IBM this week said its speech recognition system set an industry record of 5.5% word error rate, a percentage that lets a computer understand human conversation almost as well as the average person does.
According to IBM human parity was considered a 5.9% word error rate but IBM who partnered with Appen, a speech and technology service provider, reassessed the industry benchmark and determined that human parity is lower than what anyone has yet achieved: 5.1%.
“Reaching human parity – meaning an error rate on par with that of two humans speaking – has long been the ultimate industry goal. Others in the industry are chasing this milestone alongside us, and some have recently claimed reaching 5.9% as equivalent to human parity…but we’re not popping the champagne yet. As part of our process in reaching today’s milestone, we determined human parity is actually lower than what anyone has yet achieved — at 5.1%,” wrote George Saon principal research scientist with IBM in a blog post on the subject.
That reassessment however might ruffle some feathers as in October Microsoft Artificial Intelligence and Research group said its speech recognition system had attained “human parity” and made fewer errors than a human professional transcriptionist.
“The error rate of professional transcriptionists is 5.9% for the Switchboard portion of the data, in which newly acquainted pairs of people discuss an assigned topic, and 11.3% for the CallHome portion where friends and family members have open-ended conversations. In both cases, our automated system establishes a new state-of-the-art, and edges past the human benchmark. This marks the first time that human parity has been reported for conversational speech,” the researchers wrote in their paper. Switchboard is a standard set of conversational speech and text used in speech recognition tests.
The 5.9% error rate is about equal to that of people who were asked to transcribe the same conversation, and it’s the lowest ever recorded against the industry standard Switchboard speech recognition task, Microsoft wrote on its web site.
IBM’s Saon wrote: “We also realized finding a standard measurement for human parity across the industry is more complex than it seems.
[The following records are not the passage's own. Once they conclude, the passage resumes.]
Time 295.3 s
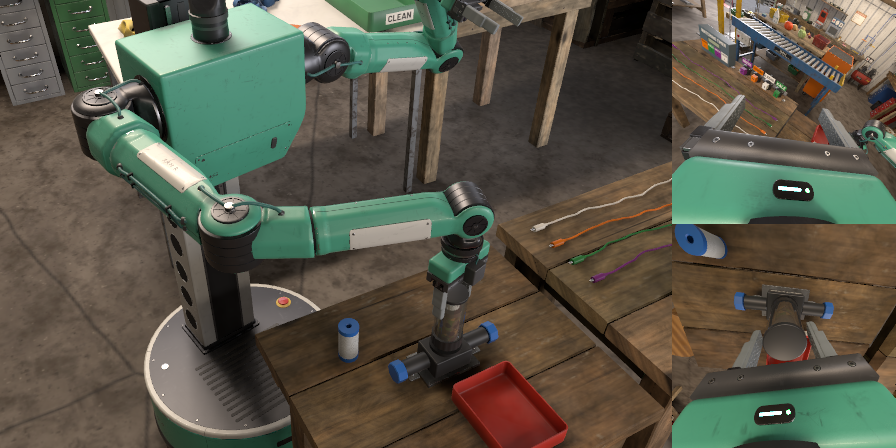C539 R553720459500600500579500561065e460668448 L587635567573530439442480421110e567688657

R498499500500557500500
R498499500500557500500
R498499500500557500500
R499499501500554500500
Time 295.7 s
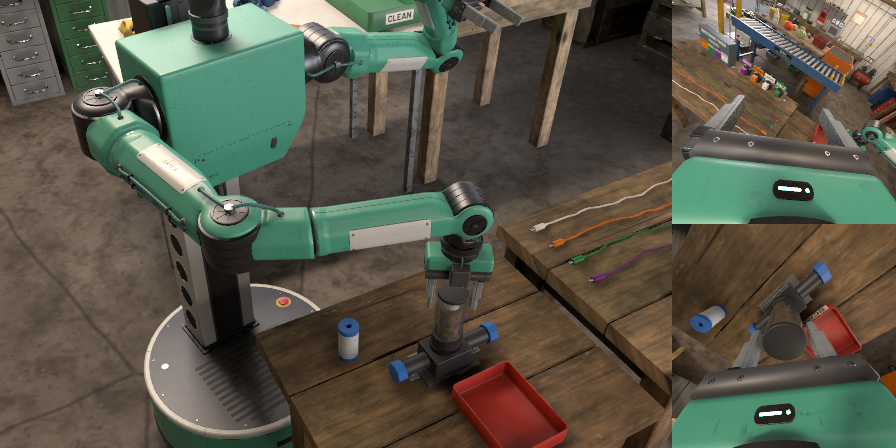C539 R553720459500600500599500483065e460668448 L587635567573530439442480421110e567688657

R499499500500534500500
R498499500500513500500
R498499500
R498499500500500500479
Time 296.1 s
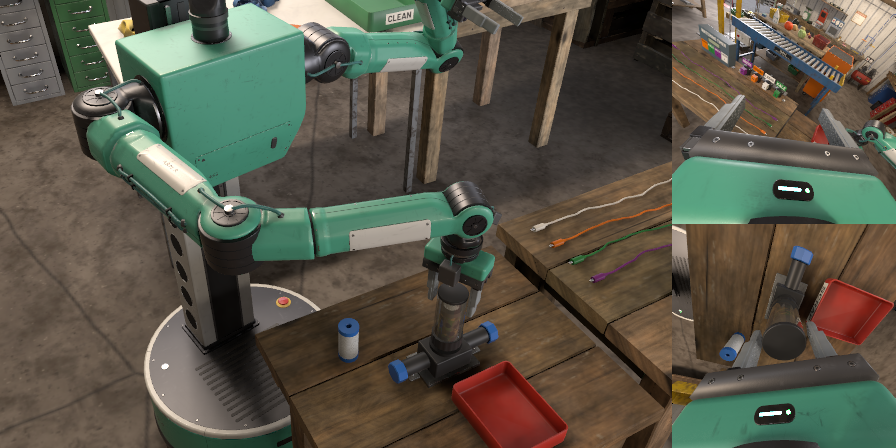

Beyond SWITCHBOARD, another industry corpus, known as “CallHome,” offers a different set of linguistic data that can be tested, which is created from more colloquial conversations between family members on topics that are not pre-fixed. Conversations from CallHome data are more challenging for machines to transcribe than those from SWITCHBOARD, making breakthroughs harder to achieve. (On this corpus we achieved a 10.3 percent word error rate – another industry record – but again, with Appen’s help, measured human performance in the same situation to be 6.8 percent).”
Also from the IBM blog, Julia Hirschberg, a professor and Chair at the Department of Computer Science at Columbia University, commented on the challenge of speech recognition:
“The ability to recognize speech as well as humans do is a continuing challenge, since human speech, especially during spontaneous conversation, is extremely complex. It’s also difficult to define human performance, since humans also vary in their ability to understand the speech of others. When we compare automatic recognition to human performance it’s extremely important to take both these things into account: the performance of the recognizer and the way human performance on the same speech is estimated,” she shared.
Speech recognition breakthroughs come after decades of research in speech recognition, beginning in the early 1970s with DARPA, Microsoft wrote. Over time, most major technology companies and many research organizations have developed speech recognition technologies including BBN, Google, Microsoft, Hewlett Packard and IBM.